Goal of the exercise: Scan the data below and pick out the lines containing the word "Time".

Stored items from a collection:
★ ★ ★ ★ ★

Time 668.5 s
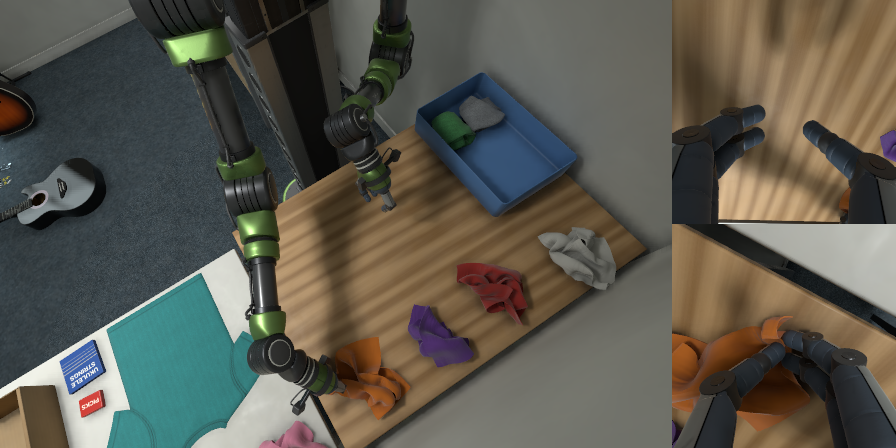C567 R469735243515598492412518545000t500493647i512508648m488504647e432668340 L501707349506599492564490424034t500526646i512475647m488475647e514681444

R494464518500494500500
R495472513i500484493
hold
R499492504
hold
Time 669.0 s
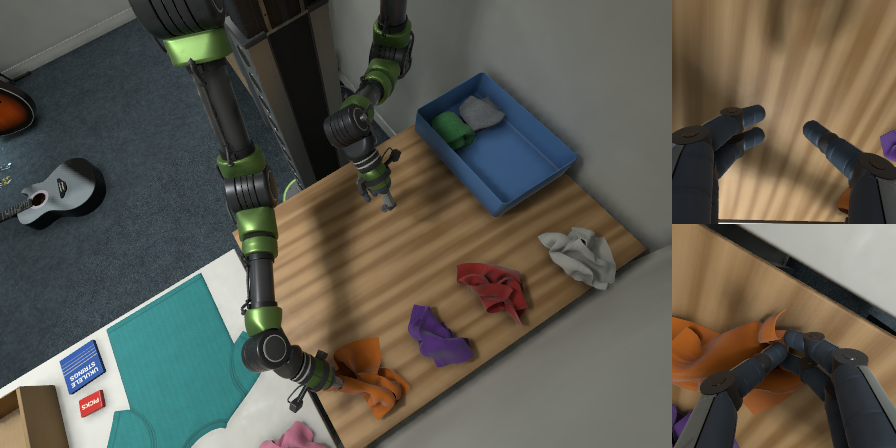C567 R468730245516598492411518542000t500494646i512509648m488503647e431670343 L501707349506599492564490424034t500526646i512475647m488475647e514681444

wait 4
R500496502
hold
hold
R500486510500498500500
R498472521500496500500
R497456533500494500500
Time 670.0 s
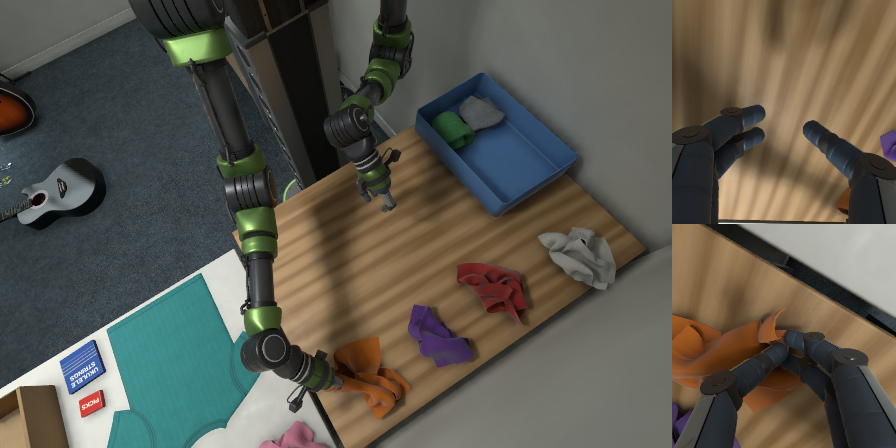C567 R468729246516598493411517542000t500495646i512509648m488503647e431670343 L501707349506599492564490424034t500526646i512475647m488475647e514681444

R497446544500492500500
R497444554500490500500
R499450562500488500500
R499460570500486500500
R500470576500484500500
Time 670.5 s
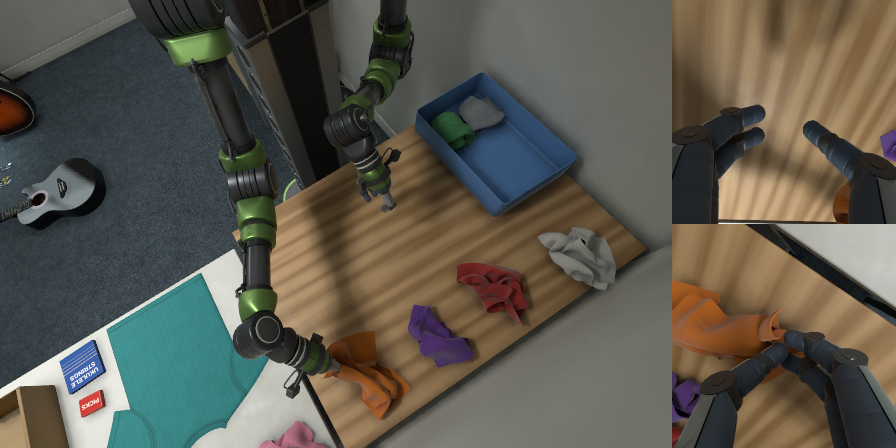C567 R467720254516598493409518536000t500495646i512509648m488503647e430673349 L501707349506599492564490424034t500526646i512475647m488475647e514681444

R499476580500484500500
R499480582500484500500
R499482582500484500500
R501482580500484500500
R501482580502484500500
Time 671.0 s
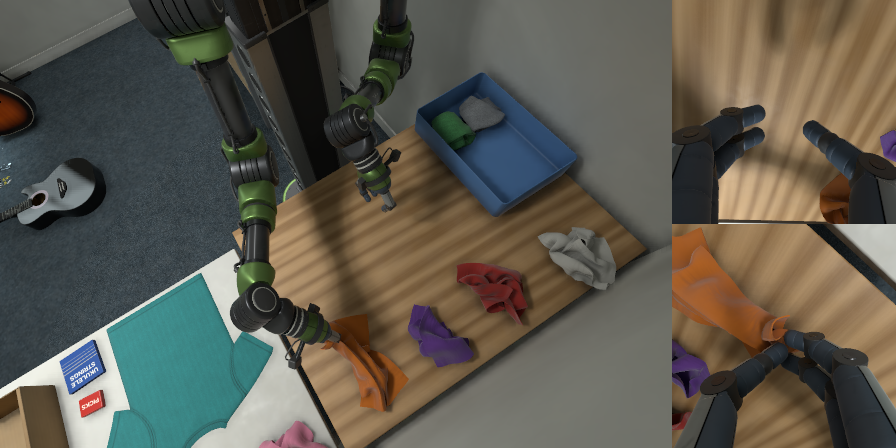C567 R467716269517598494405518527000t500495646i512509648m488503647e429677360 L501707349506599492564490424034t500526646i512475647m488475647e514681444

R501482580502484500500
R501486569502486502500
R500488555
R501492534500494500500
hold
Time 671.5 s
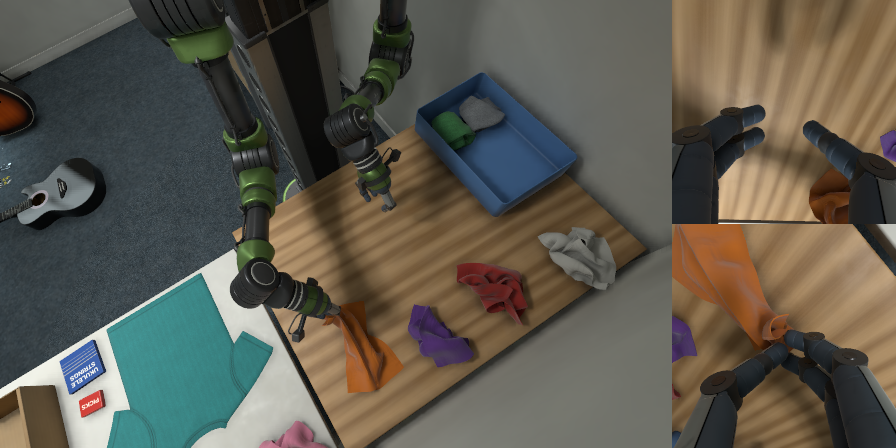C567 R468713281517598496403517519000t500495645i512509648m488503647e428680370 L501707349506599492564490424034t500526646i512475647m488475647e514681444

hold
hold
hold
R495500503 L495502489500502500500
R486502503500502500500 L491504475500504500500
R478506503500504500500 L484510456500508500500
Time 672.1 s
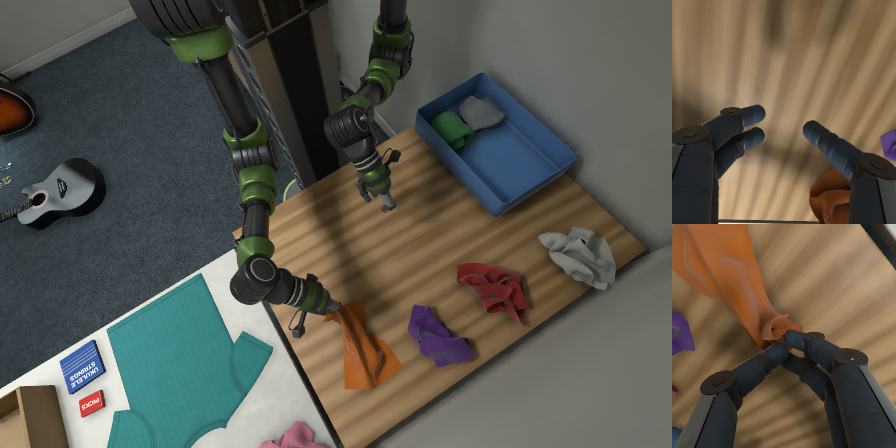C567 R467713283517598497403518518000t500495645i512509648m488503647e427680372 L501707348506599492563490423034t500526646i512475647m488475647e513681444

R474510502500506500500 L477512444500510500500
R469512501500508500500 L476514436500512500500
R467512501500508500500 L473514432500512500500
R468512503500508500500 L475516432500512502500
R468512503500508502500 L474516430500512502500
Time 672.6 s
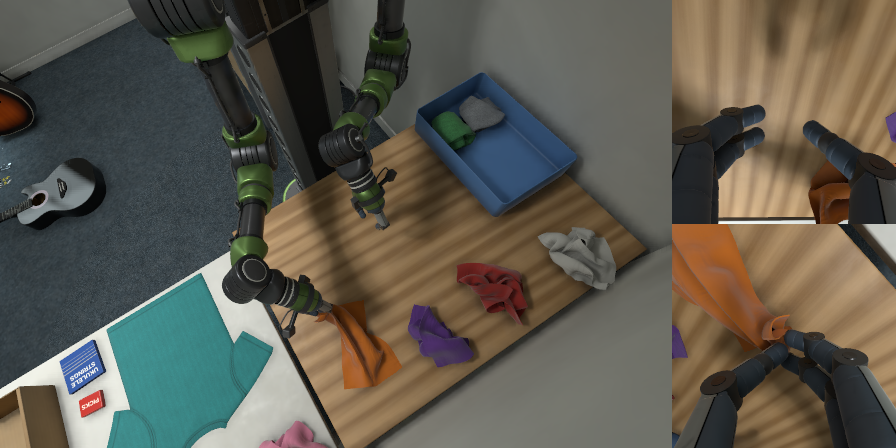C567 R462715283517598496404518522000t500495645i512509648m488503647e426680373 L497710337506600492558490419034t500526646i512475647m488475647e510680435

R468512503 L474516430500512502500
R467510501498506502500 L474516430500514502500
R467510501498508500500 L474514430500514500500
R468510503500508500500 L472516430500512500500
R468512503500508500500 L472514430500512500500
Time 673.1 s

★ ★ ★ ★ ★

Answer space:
Time 668.5 s
Time 669.0 s
Time 670.0 s
Time 670.5 s
Time 671.0 s
Time 671.5 s
Time 672.1 s
Time 672.6 s
Time 673.1 s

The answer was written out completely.